Page MenuHomePhabricator

[tools-sgeweblight-10-25] puppet throws segmentation fault
Closed, ResolvedPublic

Description

There was an alert of puppet failing on the host, and after sshing and running it manually I got:

root@tools-sgeweblight-10-25:~# run-puppet-agent
Ignoring stale puppet agent lock for pid 6146
Info: Using configured environment 'production'
Info: Retrieving pluginfacts
Info: Retrieving plugin
/usr/lib/ruby/2.5.0/psych/visitors/emitter.rb:42: [BUG] Segmentation fault at 0x0000000000000000
ruby 2.5.5p157 (2019-03-15 revision 67260) [x86_64-linux-gnu]

Event Timeline

dcaro triaged this task as High priority.Dec 5 2023, 10:59 AM
dcaro created this task.
dcaro updated the task description. (Show Details)

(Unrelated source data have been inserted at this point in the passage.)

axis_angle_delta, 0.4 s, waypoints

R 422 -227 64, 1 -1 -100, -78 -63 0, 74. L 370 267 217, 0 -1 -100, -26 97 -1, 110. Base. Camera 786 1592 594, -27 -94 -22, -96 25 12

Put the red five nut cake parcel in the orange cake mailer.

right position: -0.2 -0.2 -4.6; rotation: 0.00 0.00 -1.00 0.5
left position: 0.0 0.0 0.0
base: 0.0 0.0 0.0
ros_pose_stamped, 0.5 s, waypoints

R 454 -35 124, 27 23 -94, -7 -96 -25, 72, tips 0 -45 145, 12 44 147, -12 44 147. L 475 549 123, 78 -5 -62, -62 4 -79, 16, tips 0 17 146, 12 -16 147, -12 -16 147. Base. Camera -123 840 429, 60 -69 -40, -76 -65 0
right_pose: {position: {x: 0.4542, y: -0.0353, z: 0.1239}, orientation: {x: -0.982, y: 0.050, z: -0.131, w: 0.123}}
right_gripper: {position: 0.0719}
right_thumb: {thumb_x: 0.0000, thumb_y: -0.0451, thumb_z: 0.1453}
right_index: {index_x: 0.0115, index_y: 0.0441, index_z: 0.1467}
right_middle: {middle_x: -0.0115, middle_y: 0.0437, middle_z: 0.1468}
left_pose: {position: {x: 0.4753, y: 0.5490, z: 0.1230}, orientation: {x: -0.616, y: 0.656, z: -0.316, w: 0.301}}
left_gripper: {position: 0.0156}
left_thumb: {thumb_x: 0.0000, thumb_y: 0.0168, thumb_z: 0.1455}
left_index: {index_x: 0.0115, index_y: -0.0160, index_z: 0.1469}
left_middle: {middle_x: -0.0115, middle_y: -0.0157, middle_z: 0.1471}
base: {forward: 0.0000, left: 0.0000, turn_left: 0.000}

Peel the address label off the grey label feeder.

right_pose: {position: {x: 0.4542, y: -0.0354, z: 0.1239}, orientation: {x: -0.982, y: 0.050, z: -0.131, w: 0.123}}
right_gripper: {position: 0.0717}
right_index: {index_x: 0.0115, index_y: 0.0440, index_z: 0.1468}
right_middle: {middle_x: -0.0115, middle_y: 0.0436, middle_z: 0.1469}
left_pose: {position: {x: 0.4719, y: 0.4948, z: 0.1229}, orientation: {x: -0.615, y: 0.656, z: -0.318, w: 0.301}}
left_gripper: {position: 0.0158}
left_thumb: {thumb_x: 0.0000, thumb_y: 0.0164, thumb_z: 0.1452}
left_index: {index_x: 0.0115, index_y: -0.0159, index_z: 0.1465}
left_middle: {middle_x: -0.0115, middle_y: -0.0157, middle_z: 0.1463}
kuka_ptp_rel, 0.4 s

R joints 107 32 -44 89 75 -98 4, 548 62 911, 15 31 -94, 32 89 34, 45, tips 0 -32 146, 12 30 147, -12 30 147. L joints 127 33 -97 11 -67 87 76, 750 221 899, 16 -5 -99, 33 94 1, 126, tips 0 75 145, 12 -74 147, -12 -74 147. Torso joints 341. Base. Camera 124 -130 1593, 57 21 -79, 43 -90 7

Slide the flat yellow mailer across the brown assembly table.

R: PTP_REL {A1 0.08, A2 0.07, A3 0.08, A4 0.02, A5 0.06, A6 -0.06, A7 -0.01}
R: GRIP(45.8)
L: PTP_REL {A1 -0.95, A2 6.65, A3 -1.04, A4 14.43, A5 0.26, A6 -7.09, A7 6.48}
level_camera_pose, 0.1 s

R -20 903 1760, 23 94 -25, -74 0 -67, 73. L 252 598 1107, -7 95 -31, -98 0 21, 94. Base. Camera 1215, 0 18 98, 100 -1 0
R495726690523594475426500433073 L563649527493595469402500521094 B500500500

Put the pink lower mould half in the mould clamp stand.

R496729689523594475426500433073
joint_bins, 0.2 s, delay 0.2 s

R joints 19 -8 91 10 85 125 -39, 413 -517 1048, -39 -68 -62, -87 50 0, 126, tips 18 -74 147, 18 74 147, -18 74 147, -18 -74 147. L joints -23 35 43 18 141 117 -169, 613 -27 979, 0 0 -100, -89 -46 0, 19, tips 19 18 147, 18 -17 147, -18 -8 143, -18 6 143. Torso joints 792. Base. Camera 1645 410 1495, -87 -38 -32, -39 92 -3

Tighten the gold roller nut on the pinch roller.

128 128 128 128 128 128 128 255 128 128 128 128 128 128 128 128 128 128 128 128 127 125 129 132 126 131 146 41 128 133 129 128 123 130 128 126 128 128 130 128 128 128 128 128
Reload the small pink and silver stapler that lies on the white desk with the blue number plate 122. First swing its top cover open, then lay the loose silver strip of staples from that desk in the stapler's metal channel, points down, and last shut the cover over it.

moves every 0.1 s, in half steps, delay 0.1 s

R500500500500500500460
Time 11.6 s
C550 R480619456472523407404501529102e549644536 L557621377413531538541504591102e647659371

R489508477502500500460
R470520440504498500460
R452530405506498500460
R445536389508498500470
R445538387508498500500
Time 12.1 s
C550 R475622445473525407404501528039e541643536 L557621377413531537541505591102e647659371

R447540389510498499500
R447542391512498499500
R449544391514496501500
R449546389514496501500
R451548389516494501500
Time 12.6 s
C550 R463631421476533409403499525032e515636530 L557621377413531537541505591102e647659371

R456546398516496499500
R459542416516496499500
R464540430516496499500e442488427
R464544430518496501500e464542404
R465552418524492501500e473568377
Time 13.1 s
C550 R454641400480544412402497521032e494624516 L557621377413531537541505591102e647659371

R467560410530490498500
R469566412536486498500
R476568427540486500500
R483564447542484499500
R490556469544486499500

A second run fails with failed to allocate memory (common issue):

root@tools-sgeweblight-10-25:~# puppet agent --test
Info: Using configured environment 'production'
Info: Retrieving pluginfacts
Info: Retrieving plugin
Info: Retrieving locales
Info: Loading facts
Error: Facter: error while resolving custom facts in /var/lib/puppet/lib/facter/spark_version.rb: Cannot allocate memory - /usr/bin/dpkg-query -W -f='${Version}' spark2 2>/dev/null | /usr/bin/awk -F '-' '{print $1}'
Error: Facter: error while resolving custom facts in /var/lib/puppet/lib/facter/nfscommon_version.rb: Cannot allocate memory - /usr/bin/dpkg-query -W -f='${Version}' nfs-common 2>/dev/null | /usr/bin/awk -F '-' '{print $1}'
Error: Facter: error while resolving custom fact "ipaddress": no implicit conversion of nil into String
Error: Facter: error while resolving custom fact "ipaddress6": undefined method `gsub' for nil:NilClass
Error: Facter: error while resolving custom fact "networking": 765: unexpected token at ''
Error: Facter: error while resolving custom fact "lldp": undefined method `[]' for nil:NilClass
Error: Facter: error while resolving custom fact "net_driver": undefined method `[]' for nil:NilClass
Error: Could not retrieve catalog from remote server: Error 500 on SERVER: Server Error: Evaluation Error: Error while evaluating a Function Call, Site (undefined) not found in cluster misc (file: /etc/puppet/modules/profile/manifests/base.pp, line: 34, column: 9) on node tools-sgeweblight-10-25.tools.eqiad1.wikimedia.cloud
Warning: Not using cache on failed catalog
Error: Could not retrieve catalog; skipping run
[FATAL] failed to allocate memory

Mentioned in SAL (#wikimedia-cloud) [2023-12-05T11:01:48Z] <dcaro> rebooting tools-sgeweblight-10-25 due to memory allocation issue (T352753)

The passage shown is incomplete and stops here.